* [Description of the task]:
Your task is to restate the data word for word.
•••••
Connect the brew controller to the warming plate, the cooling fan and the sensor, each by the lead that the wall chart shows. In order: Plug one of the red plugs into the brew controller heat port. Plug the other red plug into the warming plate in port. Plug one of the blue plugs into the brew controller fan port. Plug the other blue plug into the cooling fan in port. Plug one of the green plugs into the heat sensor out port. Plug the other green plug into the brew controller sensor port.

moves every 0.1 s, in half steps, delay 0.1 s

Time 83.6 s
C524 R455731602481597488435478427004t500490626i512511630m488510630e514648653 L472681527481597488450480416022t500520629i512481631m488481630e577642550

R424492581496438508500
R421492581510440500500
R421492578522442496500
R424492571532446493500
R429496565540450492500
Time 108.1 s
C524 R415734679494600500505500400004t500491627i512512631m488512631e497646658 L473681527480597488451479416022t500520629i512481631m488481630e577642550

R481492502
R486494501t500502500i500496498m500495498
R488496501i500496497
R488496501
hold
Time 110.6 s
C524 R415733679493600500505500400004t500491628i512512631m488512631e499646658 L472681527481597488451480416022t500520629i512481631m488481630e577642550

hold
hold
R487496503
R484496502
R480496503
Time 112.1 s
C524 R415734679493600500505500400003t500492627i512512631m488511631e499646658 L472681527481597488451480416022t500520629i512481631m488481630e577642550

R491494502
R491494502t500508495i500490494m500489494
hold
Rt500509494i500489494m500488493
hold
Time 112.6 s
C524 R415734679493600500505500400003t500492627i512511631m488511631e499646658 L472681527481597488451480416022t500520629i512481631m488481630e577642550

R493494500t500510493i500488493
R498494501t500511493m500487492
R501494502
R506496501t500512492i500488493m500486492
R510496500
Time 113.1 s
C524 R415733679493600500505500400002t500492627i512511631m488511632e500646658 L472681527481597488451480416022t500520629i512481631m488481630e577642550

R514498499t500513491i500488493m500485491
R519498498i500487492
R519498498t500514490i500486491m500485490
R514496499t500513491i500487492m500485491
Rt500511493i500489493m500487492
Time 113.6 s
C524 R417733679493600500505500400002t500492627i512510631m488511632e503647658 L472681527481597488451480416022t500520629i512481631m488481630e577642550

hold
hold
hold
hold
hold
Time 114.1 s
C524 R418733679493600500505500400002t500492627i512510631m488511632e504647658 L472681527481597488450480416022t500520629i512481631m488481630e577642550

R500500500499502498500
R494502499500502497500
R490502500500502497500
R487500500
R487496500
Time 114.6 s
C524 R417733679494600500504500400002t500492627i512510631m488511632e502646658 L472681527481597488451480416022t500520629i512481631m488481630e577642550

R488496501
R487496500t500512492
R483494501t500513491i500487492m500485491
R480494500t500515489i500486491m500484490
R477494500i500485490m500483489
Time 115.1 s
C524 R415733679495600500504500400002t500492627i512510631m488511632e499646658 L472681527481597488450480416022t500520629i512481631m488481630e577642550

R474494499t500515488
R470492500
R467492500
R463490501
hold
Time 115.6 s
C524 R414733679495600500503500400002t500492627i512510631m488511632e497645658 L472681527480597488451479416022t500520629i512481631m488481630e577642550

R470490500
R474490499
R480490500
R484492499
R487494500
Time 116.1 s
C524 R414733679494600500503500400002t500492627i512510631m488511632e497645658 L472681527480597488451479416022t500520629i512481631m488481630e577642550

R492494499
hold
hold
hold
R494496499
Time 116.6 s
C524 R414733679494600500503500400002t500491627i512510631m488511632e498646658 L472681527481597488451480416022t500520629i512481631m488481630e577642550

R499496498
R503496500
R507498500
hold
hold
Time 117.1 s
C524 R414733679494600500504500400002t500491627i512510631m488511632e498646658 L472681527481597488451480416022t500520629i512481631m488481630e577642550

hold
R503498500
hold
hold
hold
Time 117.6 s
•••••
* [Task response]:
Connect the brew controller to the warming plate, the cooling fan and the sensor, each by the lead that the wall chart shows. In order: Plug one of the red plugs into the brew controller heat port. Plug the other red plug into the warming plate in port. Plug one of the blue plugs into the brew controller fan port. Plug the other blue plug into the cooling fan in port. Plug one of the green plugs into the heat sensor out port. Plug the other green plug into the brew controller sensor port.

moves every 0.1 s, in half steps, delay 0.1 s

Time 83.6 s
C524 R455731602481597488435478427004t500490626i512511630m488510630e514648653 L472681527481597488450480416022t500520629i512481631m488481630e577642550

R424492581496438508500
R421492581510440500500
R421492578522442496500
R424492571532446493500
R429496565540450492500
Time 108.1 s
C524 R415734679494600500505500400004t500491627i512512631m488512631e497646658 L473681527480597488451479416022t500520629i512481631m488481630e577642550

R481492502
R486494501t500502500i500496498m500495498
R488496501i500496497
R488496501
hold
Time 110.6 s
C524 R415733679493600500505500400004t500491628i512512631m488512631e499646658 L472681527481597488451480416022t500520629i512481631m488481630e577642550

hold
hold
R487496503
R484496502
R480496503
Time 112.1 s
C524 R415734679493600500505500400003t500492627i512512631m488511631e499646658 L472681527481597488451480416022t500520629i512481631m488481630e577642550

R491494502
R491494502t500508495i500490494m500489494
hold
Rt500509494i500489494m500488493
hold
Time 112.6 s
C524 R415734679493600500505500400003t500492627i512511631m488511631e499646658 L472681527481597488451480416022t500520629i512481631m488481630e577642550

R493494500t500510493i500488493
R498494501t500511493m500487492
R501494502
R506496501t500512492i500488493m500486492
R510496500
Time 113.1 s
C524 R415733679493600500505500400002t500492627i512511631m488511632e500646658 L472681527481597488451480416022t500520629i512481631m488481630e577642550

R514498499t500513491i500488493m500485491
R519498498i500487492
R519498498t500514490i500486491m500485490
R514496499t500513491i500487492m500485491
Rt500511493i500489493m500487492
Time 113.6 s
C524 R417733679493600500505500400002t500492627i512510631m488511632e503647658 L472681527481597488451480416022t500520629i512481631m488481630e577642550

hold
hold
hold
hold
hold
Time 114.1 s
C524 R418733679493600500505500400002t500492627i512510631m488511632e504647658 L472681527481597488450480416022t500520629i512481631m488481630e577642550

R500500500499502498500
R494502499500502497500
R490502500500502497500
R487500500
R487496500
Time 114.6 s
C524 R417733679494600500504500400002t500492627i512510631m488511632e502646658 L472681527481597488451480416022t500520629i512481631m488481630e577642550

R488496501
R487496500t500512492
R483494501t500513491i500487492m500485491
R480494500t500515489i500486491m500484490
R477494500i500485490m500483489
Time 115.1 s
C524 R415733679495600500504500400002t500492627i512510631m488511632e499646658 L472681527481597488450480416022t500520629i512481631m488481630e577642550

R474494499t500515488
R470492500
R467492500
R463490501
hold
Time 115.6 s
C524 R414733679495600500503500400002t500492627i512510631m488511632e497645658 L472681527480597488451479416022t500520629i512481631m488481630e577642550

R470490500
R474490499
R480490500
R484492499
R487494500
Time 116.1 s
C524 R414733679494600500503500400002t500492627i512510631m488511632e497645658 L472681527480597488451479416022t500520629i512481631m488481630e577642550

R492494499
hold
hold
hold
R494496499
Time 116.6 s
C524 R414733679494600500503500400002t500491627i512510631m488511632e498646658 L472681527481597488451480416022t500520629i512481631m488481630e577642550

R499496498
R503496500
R507498500
hold
hold
Time 117.1 s
C524 R414733679494600500504500400002t500491627i512510631m488511632e498646658 L472681527481597488451480416022t500520629i512481631m488481630e577642550

hold
R503498500
hold
hold
hold
Time 117.6 s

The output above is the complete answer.